Roald Dahl

Roald Dahl was a British novelist, short-story writer, poet, screenwriter, and wartime fighter pilot. He rose to prominence as a writer in the 1940s with works for children and for adults. His books have sold more than 250 million copies worldwide. Dahl’s short stories are known for their unexpected endings, and his children’s books for their unsentimental, macabre, often darkly comic mood.

About Roald Dahl in brief

Summary Roald DahlRoald Dahl was a British novelist, short-story writer, poet, screenwriter, and wartime fighter pilot. He rose to prominence as a writer in the 1940s with works for children and for adults. His books have sold more than 250 million copies worldwide. He served in the Royal Air Force during the Second World War. His awards for contribution to literature include the 1983 World Fantasy Award for Life Achievement and the British Book Awards’ Children’s Author of the Year in 1990. Dahl’s short stories are known for their unexpected endings, and his children’s books for their unsentimental, macabre, often darkly comic mood. His adult works include Tales of the Unexpected and The BFG. Dahl was born in 1916 at Villa Marie, Fairwater Road, in Llandaff, Cardiff, Wales to Norwegians Harald Dahl and Sofie Magdalene Dahl. His father had immigrated to the UK from Sarpsborg in Norway and settled in Cardiff in the 1880s with his first wife, a Frenchwoman named Marie Beaurin-Gresser. His sister Astri died from appendicitis at age 7 in 1920 when Dahl was three years old. His mother decided to remain in Wales instead of returning to Norway to live with relatives, as her husband had wanted their children to be educated in English schools, which he considered the world’s best. Dahl wrote about his time at St. Peter’s boarding school in Derbyshire, when he was 13, in his autobiography: Tales of Childhood. According to his biographer Donald Sturrock, Dahl disliked corporal punishment, which is marked by his hatred of cruelty and cruelty of older boys.

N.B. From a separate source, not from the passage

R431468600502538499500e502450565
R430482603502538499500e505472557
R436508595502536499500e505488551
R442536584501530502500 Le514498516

In 2008, The Times placed Dahl 16th on its list of \”The 50 Greatest British Writers Since 1945\”. Dahl’s father was a wealthy shipbroker who left behind a fortune of £150,000 when he died in 1920. His grandmother Ellen Wallace was a descendant of an early 18th century Scottish immigrant to Norway. Dahl was named after Norwegian polar explorer Roald Amundsen. He wrote about these violent experiences in his early life in Dahl’s autobiography: Boy: The Boy’s Boy’s Book of Childhood, published by Simon & Schuster, priced £16.99, with a print run of 1,000. Dahl also wrote about the hazing and hazing of younger boys, with younger boys frequently subject to terrible beatings for having to act as personal servants to older boys, and how this led to Dahl’s dislike of corporal cruelty. Dahl referred to Gobstoppers as a favourite sweet among British schoolboys between the two World Wars, and referred to them in his fictional Everlasting Gobstopper which was featured in Charlie and the Chocolate Factory. His parents had wanted him to beeducated at an English public school, and this proved to be the nearest because of the regular ferry link across the Bristol Channel. He was very homesick and wrote to his mother every week but never revealed his unhappiness to her.